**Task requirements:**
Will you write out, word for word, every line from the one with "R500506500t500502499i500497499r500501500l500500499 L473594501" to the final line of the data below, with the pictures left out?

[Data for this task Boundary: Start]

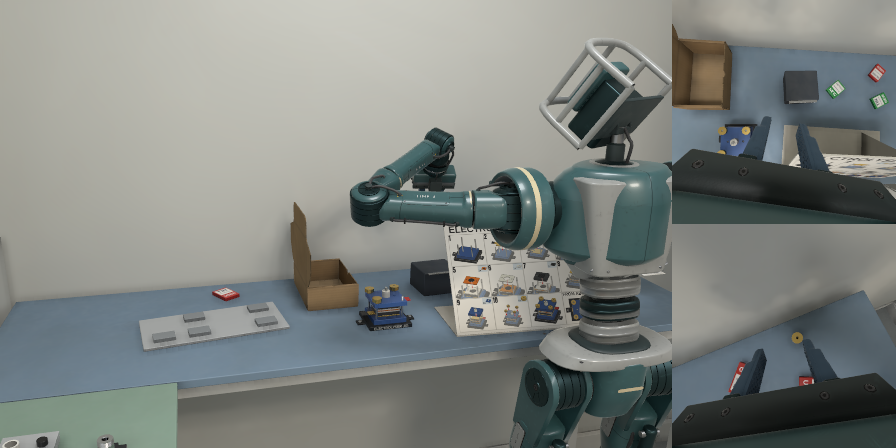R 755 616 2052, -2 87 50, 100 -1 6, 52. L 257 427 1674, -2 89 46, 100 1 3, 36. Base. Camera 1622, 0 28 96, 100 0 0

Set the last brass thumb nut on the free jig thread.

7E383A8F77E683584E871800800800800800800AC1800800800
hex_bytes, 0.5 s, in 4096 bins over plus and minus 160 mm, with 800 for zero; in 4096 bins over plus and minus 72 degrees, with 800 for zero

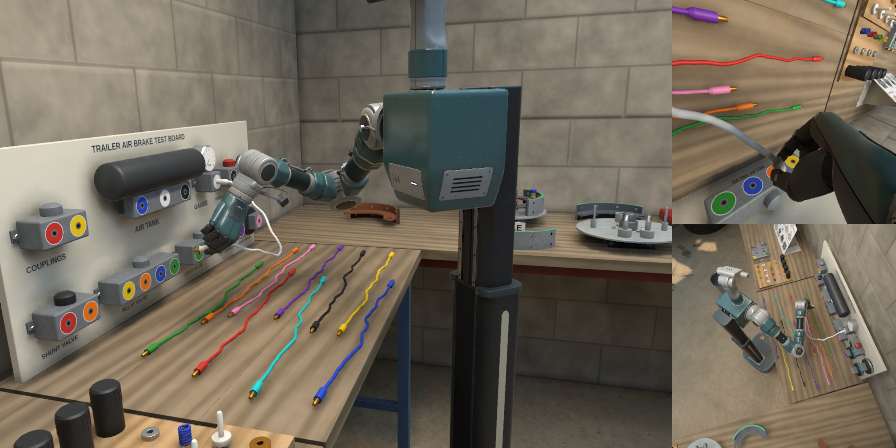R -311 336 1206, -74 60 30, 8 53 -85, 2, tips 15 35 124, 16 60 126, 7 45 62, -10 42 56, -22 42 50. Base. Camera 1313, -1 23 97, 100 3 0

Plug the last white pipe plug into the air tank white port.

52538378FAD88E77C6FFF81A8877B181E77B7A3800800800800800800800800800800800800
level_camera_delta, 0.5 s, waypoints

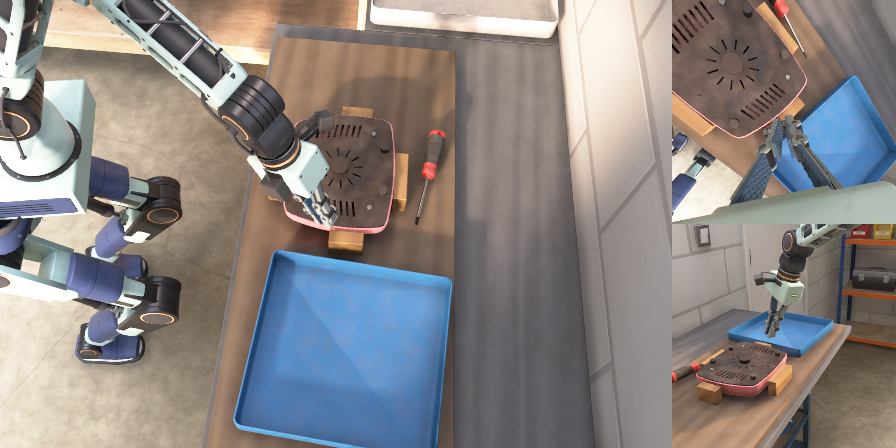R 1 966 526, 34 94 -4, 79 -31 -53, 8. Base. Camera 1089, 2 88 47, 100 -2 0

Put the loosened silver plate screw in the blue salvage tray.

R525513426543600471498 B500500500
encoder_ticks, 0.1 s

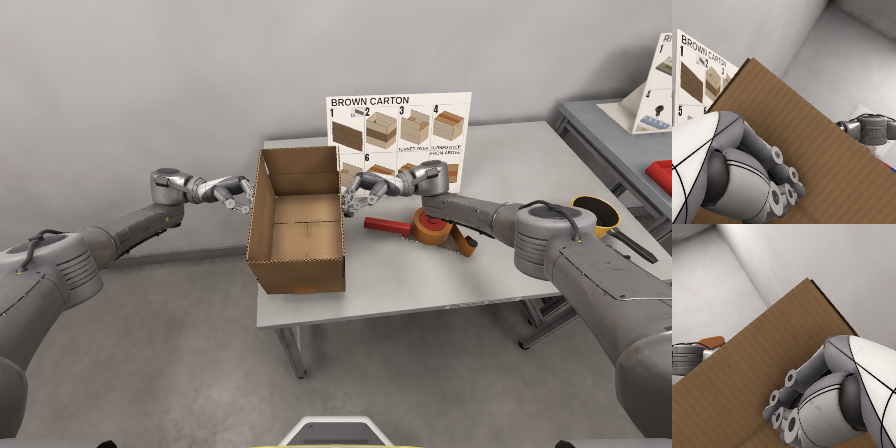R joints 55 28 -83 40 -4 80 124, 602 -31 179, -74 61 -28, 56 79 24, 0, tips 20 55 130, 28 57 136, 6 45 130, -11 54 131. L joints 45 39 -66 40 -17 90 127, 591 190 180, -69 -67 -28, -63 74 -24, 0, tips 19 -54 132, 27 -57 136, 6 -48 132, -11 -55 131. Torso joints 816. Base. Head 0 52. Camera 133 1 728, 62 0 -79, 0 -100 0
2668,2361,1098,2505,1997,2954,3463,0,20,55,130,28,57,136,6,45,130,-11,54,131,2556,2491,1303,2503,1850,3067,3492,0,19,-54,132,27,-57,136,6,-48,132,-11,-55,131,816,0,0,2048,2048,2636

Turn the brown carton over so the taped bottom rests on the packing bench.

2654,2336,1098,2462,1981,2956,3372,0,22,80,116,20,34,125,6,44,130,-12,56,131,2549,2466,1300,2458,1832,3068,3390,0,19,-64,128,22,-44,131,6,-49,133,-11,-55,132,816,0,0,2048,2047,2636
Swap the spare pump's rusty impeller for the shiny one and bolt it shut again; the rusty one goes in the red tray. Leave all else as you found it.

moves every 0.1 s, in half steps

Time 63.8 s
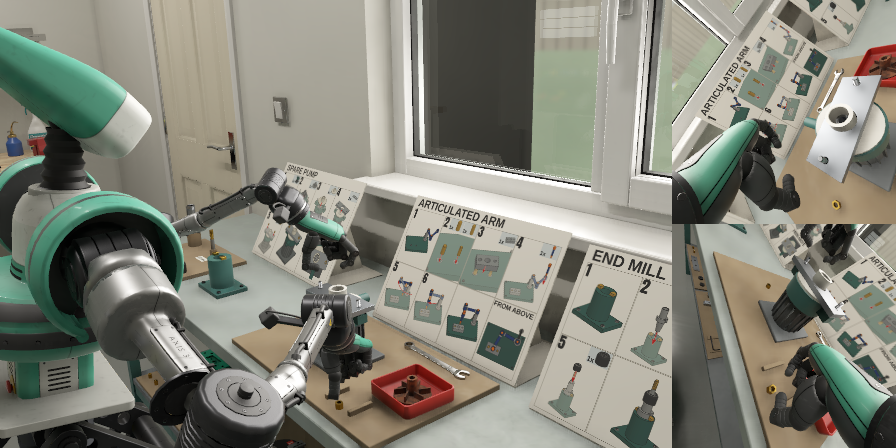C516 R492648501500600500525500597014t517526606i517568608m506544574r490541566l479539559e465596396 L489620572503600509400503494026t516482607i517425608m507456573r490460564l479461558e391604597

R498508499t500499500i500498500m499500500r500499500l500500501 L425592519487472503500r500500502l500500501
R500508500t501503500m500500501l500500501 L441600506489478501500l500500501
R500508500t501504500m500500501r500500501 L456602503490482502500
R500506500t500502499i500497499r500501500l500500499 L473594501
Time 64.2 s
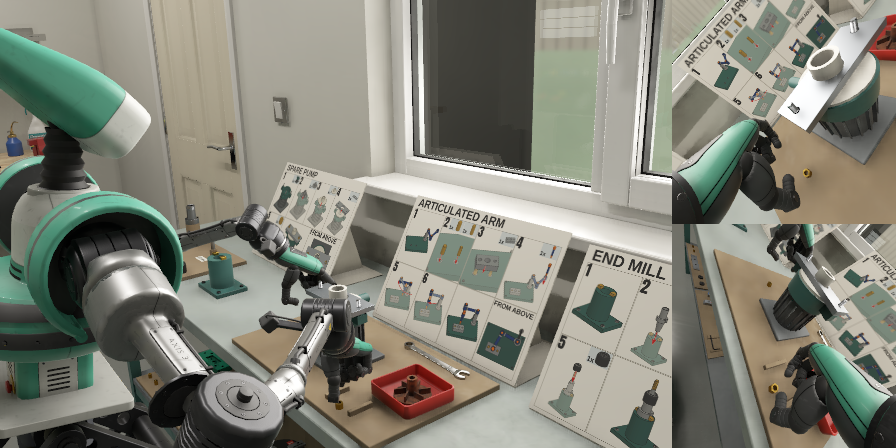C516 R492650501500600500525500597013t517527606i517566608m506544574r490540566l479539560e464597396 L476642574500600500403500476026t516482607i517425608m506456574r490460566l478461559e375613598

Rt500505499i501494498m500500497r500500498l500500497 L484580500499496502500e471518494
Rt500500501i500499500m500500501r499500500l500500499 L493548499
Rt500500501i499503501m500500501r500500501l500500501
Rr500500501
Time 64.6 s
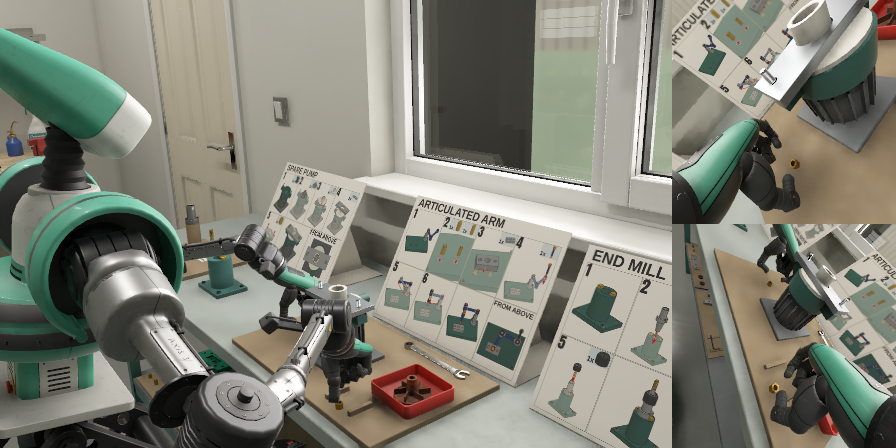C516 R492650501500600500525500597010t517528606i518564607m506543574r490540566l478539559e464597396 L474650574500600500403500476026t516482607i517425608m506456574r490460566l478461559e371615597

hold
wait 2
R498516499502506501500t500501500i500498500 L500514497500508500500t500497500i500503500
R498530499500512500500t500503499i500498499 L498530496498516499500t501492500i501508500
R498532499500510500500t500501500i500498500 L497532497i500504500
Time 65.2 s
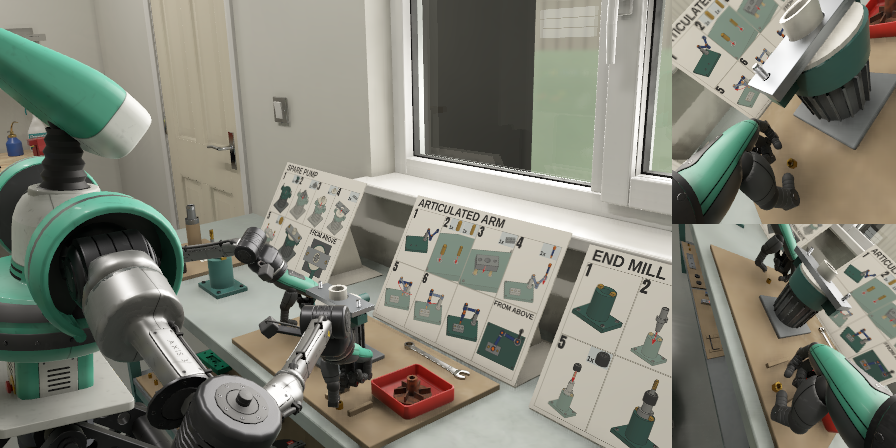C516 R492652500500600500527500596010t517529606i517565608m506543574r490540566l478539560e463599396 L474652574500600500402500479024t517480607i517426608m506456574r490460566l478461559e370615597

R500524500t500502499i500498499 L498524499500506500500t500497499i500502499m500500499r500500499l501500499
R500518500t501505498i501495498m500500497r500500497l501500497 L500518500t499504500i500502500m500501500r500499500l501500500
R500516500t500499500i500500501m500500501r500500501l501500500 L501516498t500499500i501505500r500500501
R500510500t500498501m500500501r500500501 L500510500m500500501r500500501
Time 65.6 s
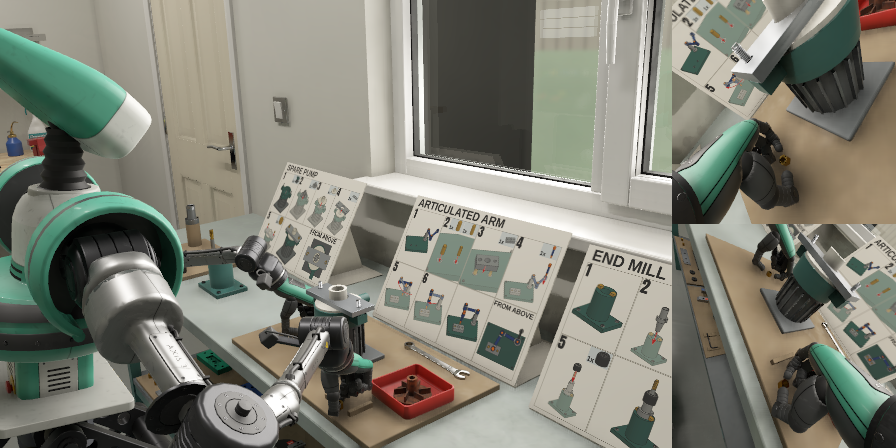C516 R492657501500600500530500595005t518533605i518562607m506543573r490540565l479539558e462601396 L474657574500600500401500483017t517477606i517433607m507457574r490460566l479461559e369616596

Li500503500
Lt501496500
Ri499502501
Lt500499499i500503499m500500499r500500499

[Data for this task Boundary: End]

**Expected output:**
R500506500t500502499i500497499r500501500l500500499 L473594501
Time 64.2 s
C516 R492650501500600500525500597013t517527606i517566608m506544574r490540566l479539560e464597396 L476642574500600500403500476026t516482607i517425608m506456574r490460566l478461559e375613598

Rt500505499i501494498m500500497r500500498l500500497 L484580500499496502500e471518494
Rt500500501i500499500m500500501r499500500l500500499 L493548499
Rt500500501i499503501m500500501r500500501l500500501
Rr500500501
Time 64.6 s
C516 R492650501500600500525500597010t517528606i518564607m506543574r490540566l478539559e464597396 L474650574500600500403500476026t516482607i517425608m506456574r490460566l478461559e371615597

hold
wait 2
R498516499502506501500t500501500i500498500 L500514497500508500500t500497500i500503500
R498530499500512500500t500503499i500498499 L498530496498516499500t501492500i501508500
R498532499500510500500t500501500i500498500 L497532497i500504500
Time 65.2 s
C516 R492652500500600500527500596010t517529606i517565608m506543574r490540566l478539560e463599396 L474652574500600500402500479024t517480607i517426608m506456574r490460566l478461559e370615597

R500524500t500502499i500498499 L498524499500506500500t500497499i500502499m500500499r500500499l501500499
R500518500t501505498i501495498m500500497r500500497l501500497 L500518500t499504500i500502500m500501500r500499500l501500500
R500516500t500499500i500500501m500500501r500500501l501500500 L501516498t500499500i501505500r500500501
R500510500t500498501m500500501r500500501 L500510500m500500501r500500501
Time 65.6 s
C516 R492657501500600500530500595005t518533605i518562607m506543573r490540565l479539558e462601396 L474657574500600500401500483017t517477606i517433607m507457574r490460566l479461559e369616596

Li500503500
Lt501496500
Ri499502501
Lt500499499i500503499m500500499r500500499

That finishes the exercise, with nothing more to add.